Celebrate the flavors of spring with this beautiful, fresh Arugula Spring Salad featuring peas, asparagus, radishes, mint and a simple lemon dressing. (vegan, gluten-free)
This arugula spring salad is my newest salad obsession.
It's full of ALL the gorgeous spring vegetables: arugula, green peas, snap peas, asparagus and radishes, with a generous sprinkling of fresh mint for an extra delicious spring punch, topped with a simple lemon vinaigrette made with just 2 ingredients - lemon and olive oil. What more could you want in a breezy spring salad?
How about pistachios for a little crunch? Those are in there too.
I typically have a very hard time not adding cheese to salads because I think everything tastes better with the right cheese, but I honestly didn't even think about adding cheese to this one because it has a ton of flavor already. But if you must (and I don't blame you), I think this arugula spring salad would be fabulous with a little sprinkling of parmesan.
I could go on and try to convince you of how delicious this spring salad is, but I won't other than to tell you to just try it and see for yourself. Because to be quite honest, I don't feel like writing much more and I have a sweet sleeping puppy in my lap who needs my attention. Happy spring, friends!

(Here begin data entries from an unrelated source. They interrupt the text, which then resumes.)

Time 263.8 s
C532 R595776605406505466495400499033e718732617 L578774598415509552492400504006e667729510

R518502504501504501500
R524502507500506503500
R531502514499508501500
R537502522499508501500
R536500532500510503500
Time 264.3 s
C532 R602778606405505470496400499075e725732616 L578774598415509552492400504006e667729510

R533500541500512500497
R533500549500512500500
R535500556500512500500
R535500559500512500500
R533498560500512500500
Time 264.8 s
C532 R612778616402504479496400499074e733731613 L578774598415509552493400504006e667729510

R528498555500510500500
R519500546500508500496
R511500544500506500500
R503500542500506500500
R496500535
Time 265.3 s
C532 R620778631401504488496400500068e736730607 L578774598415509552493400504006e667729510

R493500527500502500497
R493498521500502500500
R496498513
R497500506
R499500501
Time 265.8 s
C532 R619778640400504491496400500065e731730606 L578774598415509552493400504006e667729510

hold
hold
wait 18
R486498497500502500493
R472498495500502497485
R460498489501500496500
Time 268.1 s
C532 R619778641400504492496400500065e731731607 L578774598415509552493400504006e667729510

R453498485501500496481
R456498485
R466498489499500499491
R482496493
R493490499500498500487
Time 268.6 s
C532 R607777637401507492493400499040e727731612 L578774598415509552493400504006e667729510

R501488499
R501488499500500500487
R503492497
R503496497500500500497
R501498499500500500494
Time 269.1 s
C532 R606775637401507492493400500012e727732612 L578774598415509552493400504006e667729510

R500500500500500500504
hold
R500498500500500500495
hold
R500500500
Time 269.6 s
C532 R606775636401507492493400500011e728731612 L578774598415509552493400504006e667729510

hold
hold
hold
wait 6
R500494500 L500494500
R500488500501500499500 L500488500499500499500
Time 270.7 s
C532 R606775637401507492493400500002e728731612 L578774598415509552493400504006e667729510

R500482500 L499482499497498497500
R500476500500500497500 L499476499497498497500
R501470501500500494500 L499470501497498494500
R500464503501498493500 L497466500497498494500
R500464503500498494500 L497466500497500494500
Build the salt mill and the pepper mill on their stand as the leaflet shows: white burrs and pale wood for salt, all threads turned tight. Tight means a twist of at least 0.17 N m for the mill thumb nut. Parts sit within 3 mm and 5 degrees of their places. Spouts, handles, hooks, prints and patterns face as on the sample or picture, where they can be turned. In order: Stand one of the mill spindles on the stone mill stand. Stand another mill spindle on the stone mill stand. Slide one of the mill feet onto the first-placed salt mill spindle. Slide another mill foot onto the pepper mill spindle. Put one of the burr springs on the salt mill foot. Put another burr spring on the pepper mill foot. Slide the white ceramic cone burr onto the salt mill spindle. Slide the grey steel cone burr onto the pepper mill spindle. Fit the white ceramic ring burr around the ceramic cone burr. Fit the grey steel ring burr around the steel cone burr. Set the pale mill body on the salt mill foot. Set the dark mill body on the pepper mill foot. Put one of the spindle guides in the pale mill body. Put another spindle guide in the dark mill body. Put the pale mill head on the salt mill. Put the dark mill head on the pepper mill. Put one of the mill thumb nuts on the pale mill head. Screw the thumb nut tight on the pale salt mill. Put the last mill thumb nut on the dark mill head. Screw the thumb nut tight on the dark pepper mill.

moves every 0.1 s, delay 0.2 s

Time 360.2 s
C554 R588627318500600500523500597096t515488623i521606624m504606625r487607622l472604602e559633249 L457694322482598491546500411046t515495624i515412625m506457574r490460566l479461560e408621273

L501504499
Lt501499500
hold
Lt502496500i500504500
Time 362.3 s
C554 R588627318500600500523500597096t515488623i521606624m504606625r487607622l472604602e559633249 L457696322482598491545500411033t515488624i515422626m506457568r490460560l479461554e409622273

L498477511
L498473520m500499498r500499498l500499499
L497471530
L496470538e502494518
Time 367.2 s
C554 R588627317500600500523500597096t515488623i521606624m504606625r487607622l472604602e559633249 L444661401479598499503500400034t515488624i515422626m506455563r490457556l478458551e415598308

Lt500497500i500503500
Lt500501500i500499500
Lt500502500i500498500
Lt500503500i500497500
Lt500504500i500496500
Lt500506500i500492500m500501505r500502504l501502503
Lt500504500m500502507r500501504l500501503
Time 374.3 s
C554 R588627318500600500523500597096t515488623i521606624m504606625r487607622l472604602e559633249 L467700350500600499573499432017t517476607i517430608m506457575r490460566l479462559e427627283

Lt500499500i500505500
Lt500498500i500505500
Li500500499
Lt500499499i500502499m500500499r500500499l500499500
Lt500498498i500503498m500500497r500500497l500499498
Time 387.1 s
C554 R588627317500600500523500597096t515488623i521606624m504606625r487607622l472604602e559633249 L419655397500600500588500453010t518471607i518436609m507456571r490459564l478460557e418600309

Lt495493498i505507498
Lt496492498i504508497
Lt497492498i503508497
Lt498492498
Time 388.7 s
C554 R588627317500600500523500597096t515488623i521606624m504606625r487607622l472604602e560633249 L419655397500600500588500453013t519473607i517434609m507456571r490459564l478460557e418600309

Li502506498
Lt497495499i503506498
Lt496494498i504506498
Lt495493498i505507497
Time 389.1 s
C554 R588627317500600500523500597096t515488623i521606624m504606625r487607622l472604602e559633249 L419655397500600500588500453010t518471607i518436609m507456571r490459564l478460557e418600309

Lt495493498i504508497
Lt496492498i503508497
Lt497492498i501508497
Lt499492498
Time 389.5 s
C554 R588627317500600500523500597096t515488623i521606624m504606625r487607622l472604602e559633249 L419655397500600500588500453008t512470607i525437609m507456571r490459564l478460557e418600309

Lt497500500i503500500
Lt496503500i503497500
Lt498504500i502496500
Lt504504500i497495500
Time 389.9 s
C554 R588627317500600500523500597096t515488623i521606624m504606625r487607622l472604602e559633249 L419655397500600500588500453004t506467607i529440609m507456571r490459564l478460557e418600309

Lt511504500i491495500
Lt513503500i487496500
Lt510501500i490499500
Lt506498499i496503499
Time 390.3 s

Did you make this recipe? Please leave a star rating in the comments!
PrintSpring Asparagus Arugula Salad
Celebrate the flavors of spring with this beautiful, fresh Arugula Spring Salad featuring peas, asparagus, radishes, mint and a simple lemon dressing. (vegan, gluten-free)
- Total Time: 15 minutes
- Yield: 2-4 servings 1x
- Category: salad
- Method: stovetop
- Cuisine: American
Ingredients
- 1 cup asparagus spears, cut into 3-inch pieces
- ½ cup peas, fresh or frozen
- ½ cup snap peas, roughly chopped
- 2 cups arugula
- ½ cup radishes, sliced thinly
- ½ cup fresh mint leaves, roughly chopped
- ¼ cup pistachios, roughly chopped
- Juice of ½ lemon
- 1 tbsp olive oil
- ¼ tsp sea salt
- ½ tsp freshly cracked black pepper
Instructions
- Place asparagus and peas into a small skillet or saucepan and cover with water. Bring to a gentle boil and cook until asparagus are bright green, about 1 minute. Immediately remove from heat, drain, and place asparagus and peas into an ice water bath to stop the cooking. Let cool and drain.
- In a large bowl, toss cooled asparagus and peas, snap peas, arugula, radishes, mint and pistachios.
- In a small bowl, whisk together lemon juice, olive oil, salt and pepper. Pour over salad and toss to coat. Refrigerate until ready to serve.